Haven’t read these next two, just linking for convenience:
Big tech problems, and Big Tech problems, are limiting what I can do online, but I have a paper copy of Deschooling Society, by Ivan Illich. It’s a mix of acute observation and nonsense, but worth reading.
The views of Anthony Esolen’s father, in Faith, Family, Government, & the Company Store, are almost exactly those of my father.
“This isn’t even about guns. For a child that age, guns have nothing to do with danger, or violence — much of the fascination has to do with remote control. I can stand over here, and change the state of that object, clear over there. This might be a curious thing for someone to bring up about it, but we should be discussing that aspect of it more often because far from being merely harmless, that’s an important part of a child’s development. Children have a need to become accustomed to achieving direct effect on the world around them; getting comfortable with the idea of engaging action, as a leader, on an individual level, and seeing that action translated into a consequence. Later on they can become acquainted with the concept of irreversible investments, and point-of-commitment. What you do today, you cannot undo tomorrow. From that, comes the understanding of responsibility.” — The Next Thing to Destory: Toy Guns
Busing; Something to think about; or not.
In this paragraph from The Trivium, the topic is ambiguity:
“Telephone books add addresses, empirical descriptions, to proper names in an effort to make them unambiguous in their reference. The identification cards of criminals are attempts to make a proper name unambiguous by supplementing it with an empirical description, a photograph, and fingerprints, which are regarded as unique in the truest sense of the word, because no two are exactly alike.”
Would anyone today assume identification cards were for criminals?
It reminds me of King David’s census, in chapter 21 of First Chronicles.
From David Warren, The strait, and narrow. It’s good advice about paper, notebooks, and writing. But now that I think about it, that it’s good is what makes it subversive. All the bad advice has become conventional wisdom.
“We can’t save the intellectual, any more than the biological environment by teaching the ignorant to protest. We can do so, however, by teaching them to love: the books, the music; the birds, and all Creation.” — Summer Reading, by David Warren
The graduate students at Yale are on a hunger strike: they won’t eat until they get hungry. On the one hand, that’s not a bad habit to form. On the other hand, what a bunch of wimps.

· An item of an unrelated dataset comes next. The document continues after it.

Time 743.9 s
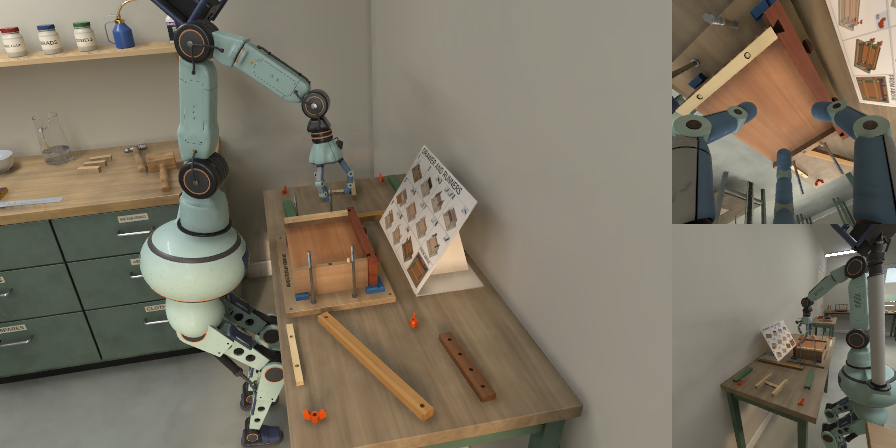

It reminds me of the (no doubt embellished) story of the Irish monks back in the day (800 AD?) who competed in advanced asceticism. The monks on the hill announced they’d fast for so many days. The monks in the valley said they’d fast for one day longer than their brothers up on the hill. One group sent a provocateur over the the other to say the brothers had broken their fast early. So the hungry monks broke their fast. Then the provocateur let it be known they hadn’t really broken their fast, and so had won.
Meanwhile, the Yale College Republicans had a barbeque.

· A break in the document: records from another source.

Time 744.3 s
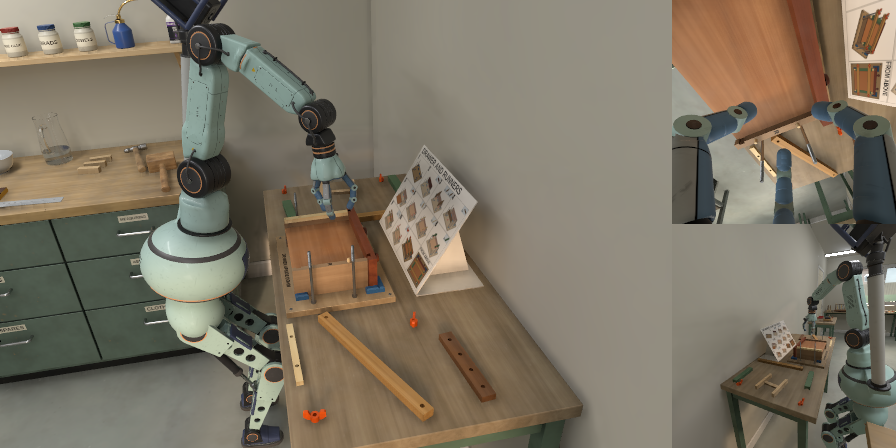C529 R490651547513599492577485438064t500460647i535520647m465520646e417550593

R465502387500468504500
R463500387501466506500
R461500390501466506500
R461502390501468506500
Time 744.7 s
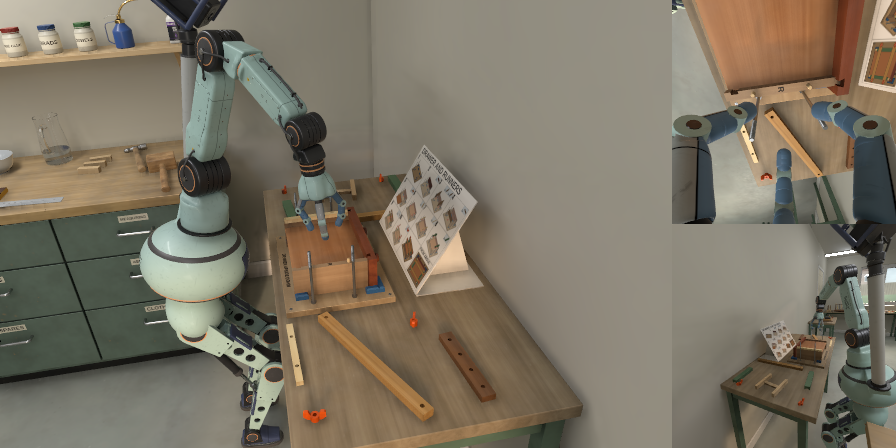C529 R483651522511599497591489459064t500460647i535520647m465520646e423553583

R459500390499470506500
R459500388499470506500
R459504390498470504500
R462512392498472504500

One might say Yale isn’t making their graduate students miserable; the graduate students are making Yale miserable. But nobody’s really all that miserable, just irritable and a bit peckish, except for the Republicans.
“As a result of these disparate admissions standards, many students spend four years in a social environment where race conveys useful information about the academic capacity of their peers.” — Hard Truths About Race on Campus, by Jonathan Haidt and Lee Jussim
Clearly what’s needed is a generously funded graduate center to support a program to give students the tools to successfully ignore this kind of “information.”
UPDATE 19 May 2016: Gist: college policies to promote Diversity cause the racism they seek to eliminate.